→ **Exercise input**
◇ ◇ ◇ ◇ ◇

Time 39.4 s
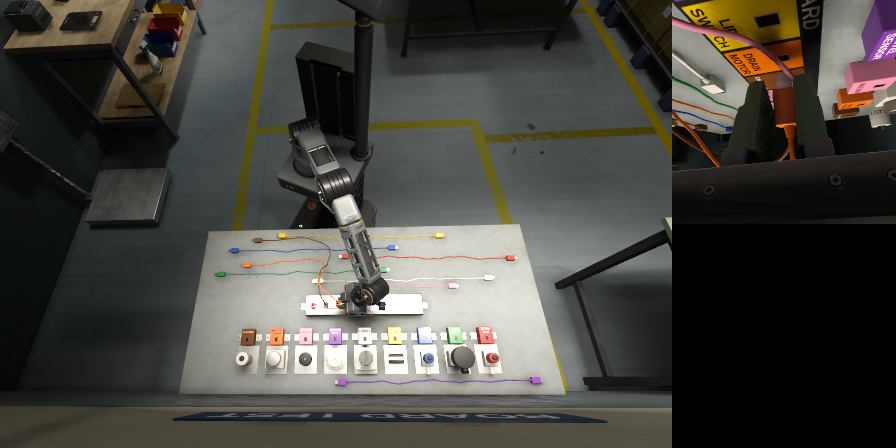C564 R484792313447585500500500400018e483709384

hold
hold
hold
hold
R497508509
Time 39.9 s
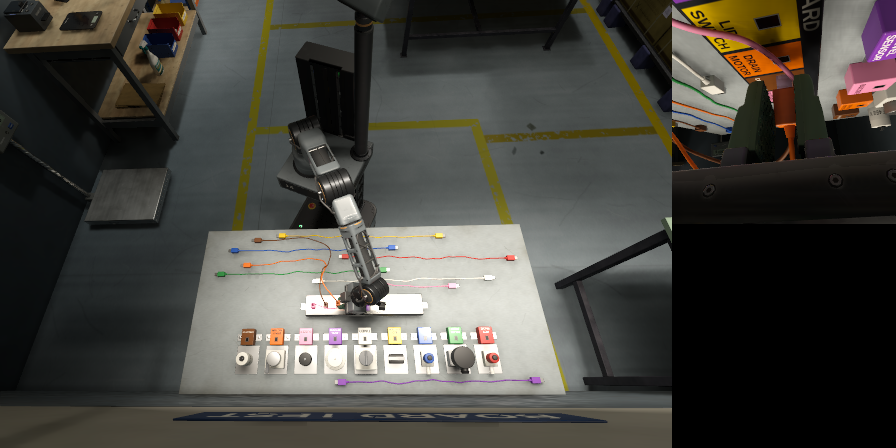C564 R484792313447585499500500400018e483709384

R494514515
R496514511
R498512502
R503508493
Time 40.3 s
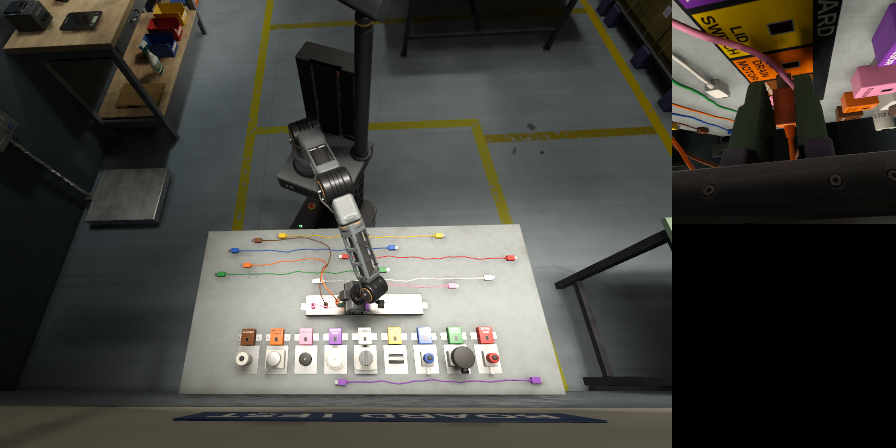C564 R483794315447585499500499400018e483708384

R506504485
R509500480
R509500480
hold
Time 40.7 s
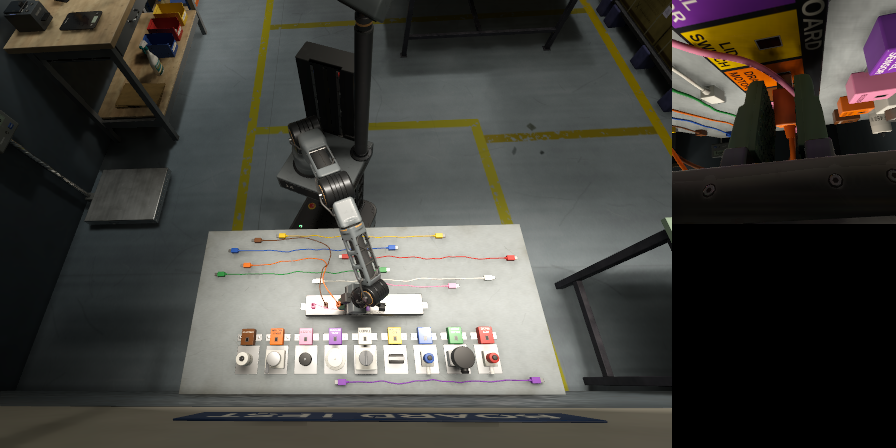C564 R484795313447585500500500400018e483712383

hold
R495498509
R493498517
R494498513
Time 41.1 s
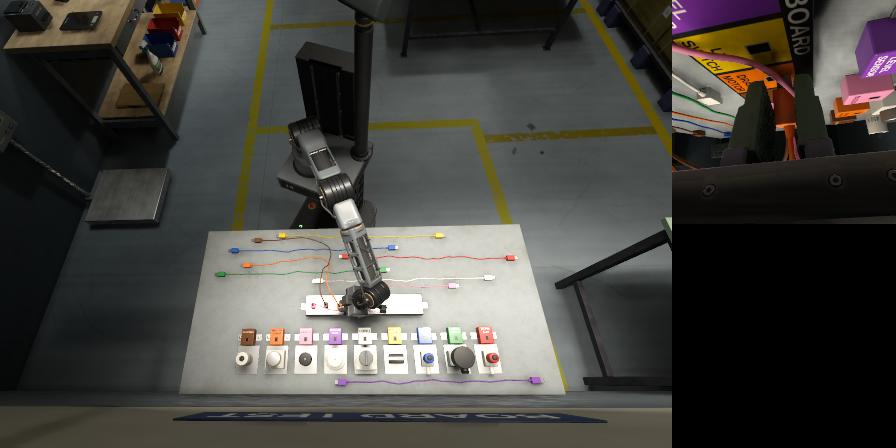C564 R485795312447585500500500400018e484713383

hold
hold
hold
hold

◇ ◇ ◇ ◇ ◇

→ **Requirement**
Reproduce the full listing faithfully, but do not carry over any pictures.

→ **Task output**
Time 39.4 s
C564 R484792313447585500500500400018e483709384

hold
hold
hold
hold
R497508509
Time 39.9 s
C564 R484792313447585499500500400018e483709384

R494514515
R496514511
R498512502
R503508493
Time 40.3 s
C564 R483794315447585499500499400018e483708384

R506504485
R509500480
R509500480
hold
Time 40.7 s
C564 R484795313447585500500500400018e483712383

hold
R495498509
R493498517
R494498513
Time 41.1 s
C564 R485795312447585500500500400018e484713383

hold
hold
hold
hold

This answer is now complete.